Les revenus fonciers (loyers issus d’une location nue, donc non meublée) ne sont pas taxés à un taux fixe unique : leur imposition dépend surtout de votre tranche marginale d’impôt sur le revenu, de votre régime déclaratif (micro-foncier ou réel) et du niveau de charges déductibles.
Partant, il est difficile de parler d’une “moyenne” universelle — mais nous pouvons mettre en avant des ordres de grandeur réalistes.
Les 2 couches qui taxent vos loyers : IR + prélèvements sociaux
a) Impôt sur le revenu (IR) : barème progressif
Les revenus fonciers s’ajoutent à vos autres revenus et sont taxés selon le barème progressif. Pour le barème 2025 (revenus 2024), les tranches (pour 1 part) sont notamment : 0 %, 11 %, 30 %, 41 %, 45 %.
➡️ Conséquence : votre “taux” sur les loyers dépend de votre tranche marginale d’imposition (TMI). Si vous êtes à 30 %, chaque euro de revenu foncier taxable “prend” typiquement 30 centimes d’IR (hors effets de quotient, décotes, etc.).

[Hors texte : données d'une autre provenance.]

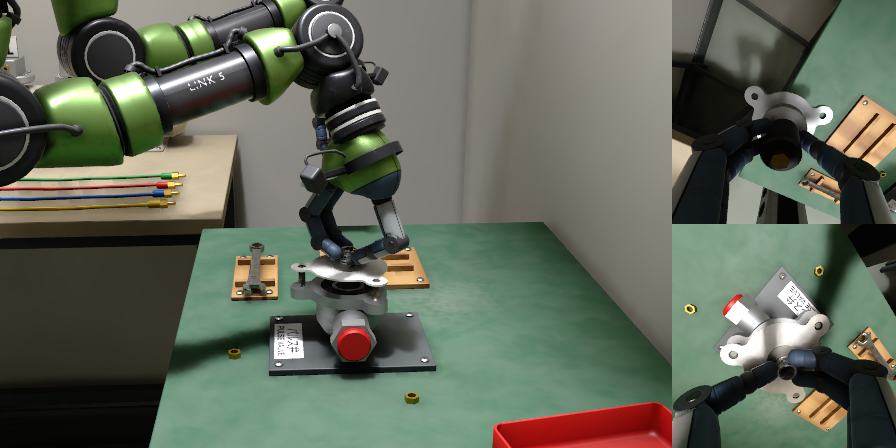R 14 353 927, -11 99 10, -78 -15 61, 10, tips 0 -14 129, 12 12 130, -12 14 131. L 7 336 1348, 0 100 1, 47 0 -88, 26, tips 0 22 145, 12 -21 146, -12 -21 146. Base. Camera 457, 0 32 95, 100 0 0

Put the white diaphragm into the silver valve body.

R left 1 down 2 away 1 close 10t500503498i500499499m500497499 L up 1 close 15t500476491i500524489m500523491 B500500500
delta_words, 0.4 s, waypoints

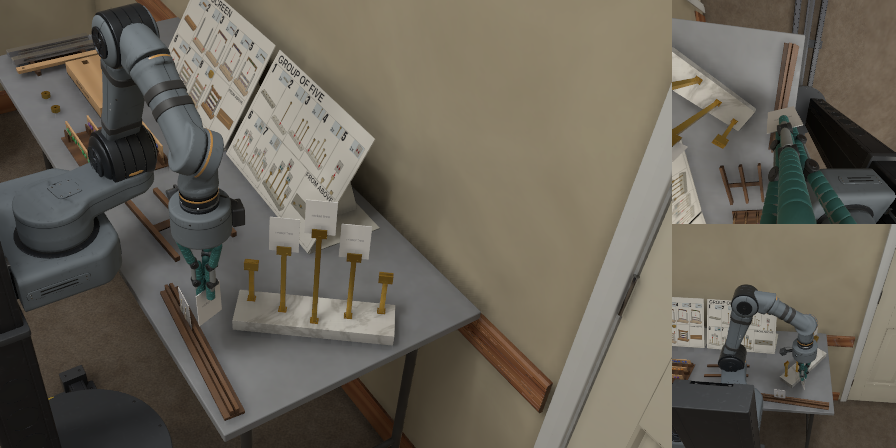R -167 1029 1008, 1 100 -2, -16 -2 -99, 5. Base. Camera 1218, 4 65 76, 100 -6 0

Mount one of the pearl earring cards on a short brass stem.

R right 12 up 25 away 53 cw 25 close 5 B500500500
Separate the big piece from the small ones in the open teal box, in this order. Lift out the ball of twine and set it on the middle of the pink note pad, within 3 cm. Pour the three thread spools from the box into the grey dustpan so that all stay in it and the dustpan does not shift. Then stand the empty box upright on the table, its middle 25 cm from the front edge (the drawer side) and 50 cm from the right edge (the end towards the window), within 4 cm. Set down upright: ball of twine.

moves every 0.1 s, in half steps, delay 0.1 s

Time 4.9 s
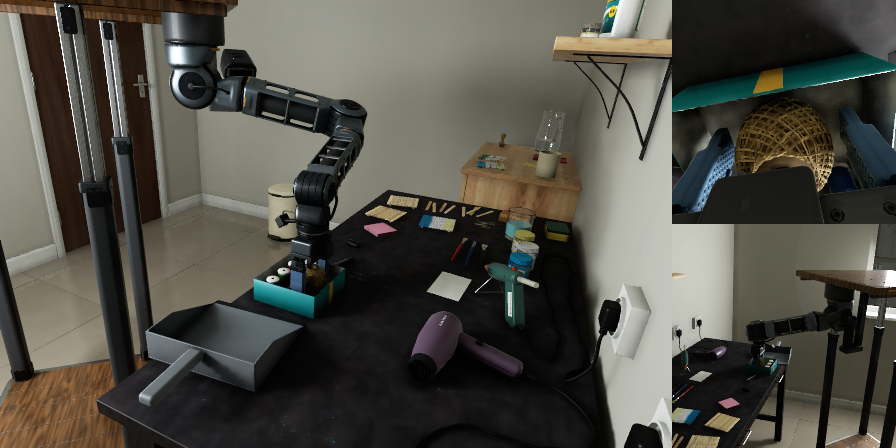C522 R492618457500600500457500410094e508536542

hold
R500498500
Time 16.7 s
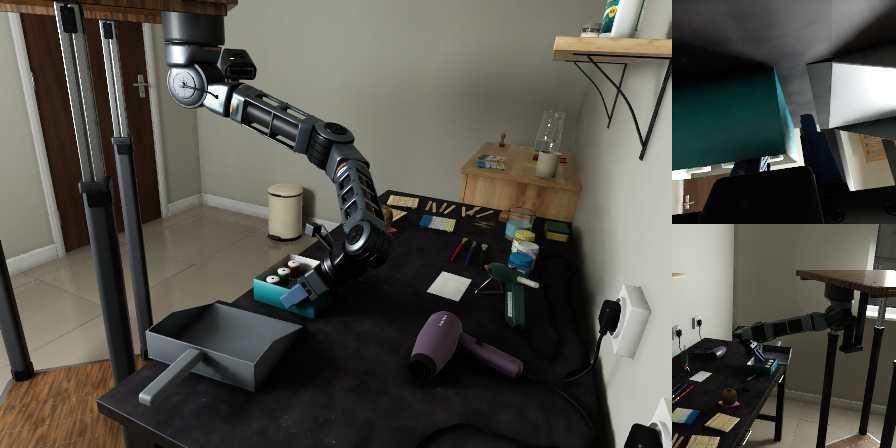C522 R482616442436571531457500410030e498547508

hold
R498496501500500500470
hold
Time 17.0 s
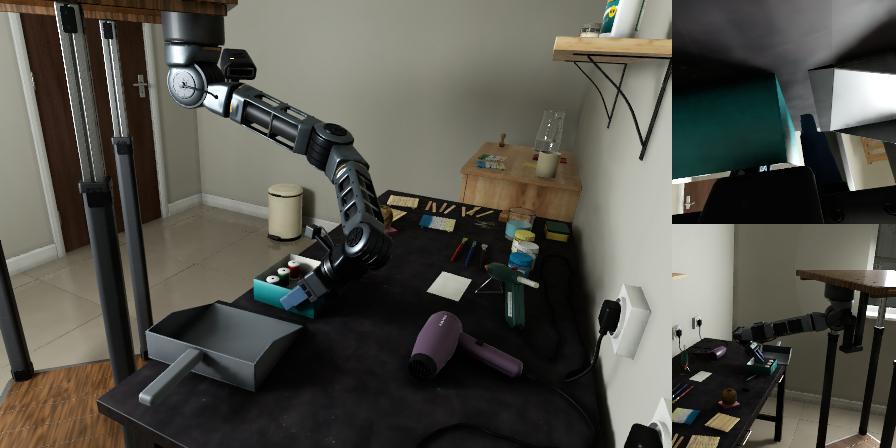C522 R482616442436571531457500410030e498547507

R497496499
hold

b) Prélèvements sociaux : 17,2 % (dans le cas général)
En plus de l’IR, les revenus fonciers supportent des prélèvements sociaux au taux global de 17,2 % (CSG/CRDS + prélèvement de solidarité).
À noter : une partie de la CSG (6,8 %) est déductible du revenu imposable (mécanisme qui réduit un peu l’IR, généralement l’année suivante).
Micro-foncier ou réel : le choix qui change considérablement la “moyenne”
Le micro-foncier : simple, forfaitaire
Si vous relevez du micro-foncier, vous déclarez les loyers bruts et l’administration applique un abattement forfaitaire de 30 % (donc vous êtes imposé sur 70 % des loyers).
Le régime réel : au plus près de vos charges
Au réel, vous êtes imposé sur loyers – charges déductibles (travaux, intérêts d’emprunt, taxes, assurances, frais de gestion, etc.).
Et si vous optez pour le réel alors que vous pouviez être au micro, l’option est en principe engageante pendant 3 ans.
L’imposition moyenne des revenus fonciers : quels ordres de grandeur?
Cas A — Vous êtes au micro-foncier (abattement 30 %) : une bonne base “moyenne” pour se repérer
Dans ce cas, on peut raisonner simplement :
- Base taxable = 70 % des loyers bruts
- Taux global sur la base taxable ≈ TMI + 17,2 %
- Taux “effectif” sur les loyers bruts ≈ (TMI + 17,2 %) × 70 %
Exemples de taux effectifs (ordre de grandeur) sur les loyers bruts :
- TMI 0 % → ~12,0 %
- TMI 11 % → ~19,7 %
- TMI 30 % → ~33,0 %
- TMI 41 % → ~40,7 %
- TMI 45 % → ~43,5 %
Lecture rapide : pour beaucoup de ménages imposés à 11 % ou 30 %, une “moyenne pratique” au micro-foncier se situe souvent entre ~20 % et ~33 % des loyers bruts (avant subtilités type déductibilité partielle de CSG).
Cas B — Vous êtes au réel : la “moyenne” dépend surtout de vos charges
Au réel, si vous avez peu de charges, la pression fiscale peut se rapprocher (voire dépasser) celle du micro.
Si vous avez beaucoup de charges (intérêts, gros travaux, etc.), la base taxable chute, et le taux effectif sur loyers bruts peut devenir nettement plus faible — voire temporairement proche de 0 % si le résultat foncier est nul (voire déficitaire), selon votre situation.
Les facteurs qui font varier votre “taux moyen”
Votre tranche marginale (TMI) : c’est le pilote n°1 côté IR.
Micro vs réel : forfait 30 % vs charges réelles (et option 3 ans).
Prélèvements sociaux 17,2 % : ils s’ajoutent quasi systématiquement et pèsent lourd.
CSG partiellement déductible (6,8 %) : cela réduit un peu l’IR “à terme”, surtout si votre TMI est élevée.
Hauts revenus : au-delà de certains seuils de revenu fiscal, des contributions additionnelles peuvent s’appliquer (cas minoritaire mais important).
Prélèvement à la source : les revenus fonciers donnent lieu à des acomptes prélevés sur le compte bancaire (mensuels/trimestriels), ajustables si vos revenus changent.